Written on Saturday 16th May 2009
These two books making up Vol 3 give a total of 280 WW1 and 30 WW2 biographies of those men (and a few no less deserving women) who, whilst in many cases only remotely connected to Boston, Dr Hunt considered worthy of commemoration as having served King and Country in whatever capacity in two world wars. The breadth of his research is amazing. These include surviving and lost war memorials, which are described and where possible photographed, service and regimental records from home and overseas resources, census returns, contemporary newspaper accounts, letters of friends, comrades in battle and relations.
The resulting biographies include constant surprises. In 1915 Herbert Angrave 'received three days Field Punishment no. 2 for being absent without leave'; on the evening before he boarded the steam trawler Fijian for his final voyage Bertie Biggadike went to a whist drive with his friend Alfred Follows; and, in 1912, Alexander Crawford hit 52 runs playing for Nottinghamshire CC in a match against the Australians.
Overarching both books are descriptions of death in its myriad of wartime forms. Whilst the 'over-the-tops' such as those on the Somme and Aisne rivers and at Passchendaele are well-known for their carnage less well-known are such actions as that mounted against the Hohenzollern Redoubt in October 1915. There schoolmaster Edgar Dawson of the 1st/5th Battalion of the Lincolnshire regiment was one of 23 officers and 850 men who left the trenches and who discovered the next day that only 1 officer and 110 men were left fit to answer roll cal! Other less expected but often present dangers were shells (which must in WW1 have made every minute at the Front a terrifying ordeal), mines (at sea and on land), the ever-present sniper, gas, disease, drowning (usually in the north Sea but in two cases in the Witham), anti-aircraft guns and Messerschmidt fighters.
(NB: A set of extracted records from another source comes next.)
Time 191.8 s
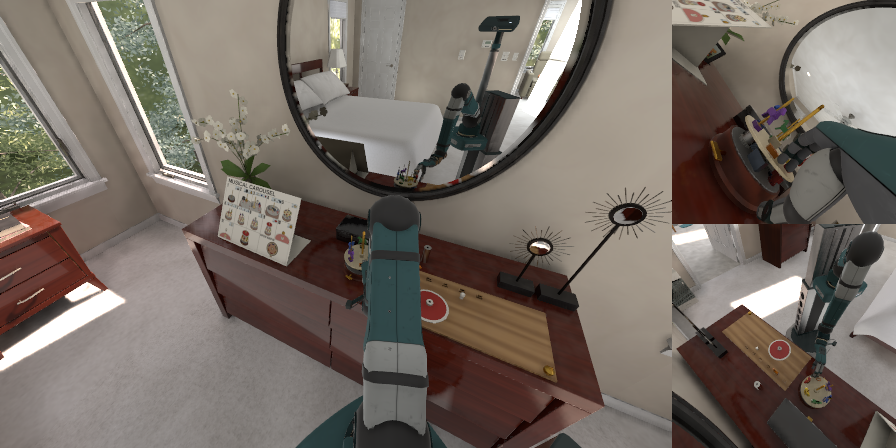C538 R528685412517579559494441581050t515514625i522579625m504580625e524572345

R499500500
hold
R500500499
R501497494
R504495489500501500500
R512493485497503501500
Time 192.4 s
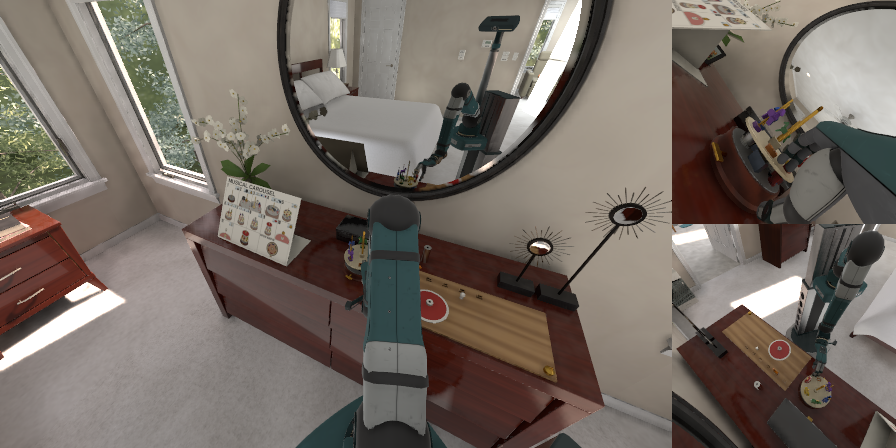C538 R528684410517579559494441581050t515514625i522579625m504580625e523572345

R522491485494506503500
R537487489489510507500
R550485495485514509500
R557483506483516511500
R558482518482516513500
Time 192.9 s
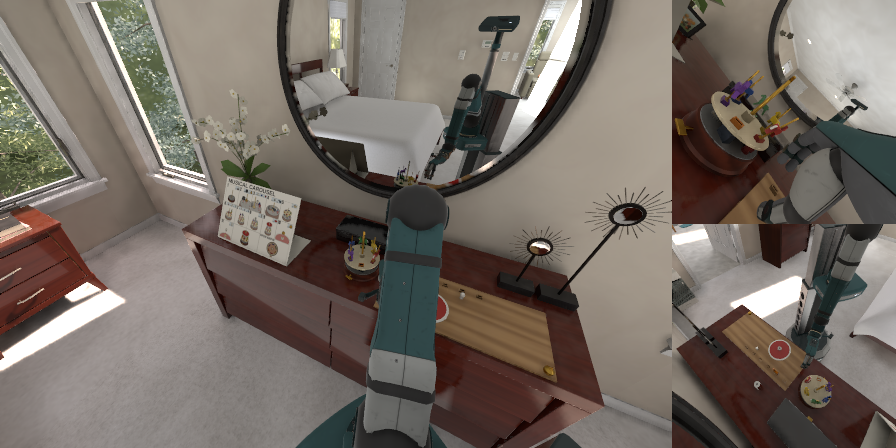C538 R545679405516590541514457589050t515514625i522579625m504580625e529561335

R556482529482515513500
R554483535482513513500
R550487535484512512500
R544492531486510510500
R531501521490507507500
Following the death of 8 Bostonians in a massive mine explosion in April 1916 Private James Walker informed his parents that "some don't realise what war is" - after reading Dr Hunt's books everyone should have a pretty good idea.
In 2008 every single British death in Iraq or Afghanistan is, quite rightly, reported in detail and mourned by the nation. As memory of the scale of killing in the two Great Wars somewhat dims with time these splendid volumes will stand forever as an ever-present reminder to Bostonians and readers further afield of the enormous sacrifices made by our 20th century forebears.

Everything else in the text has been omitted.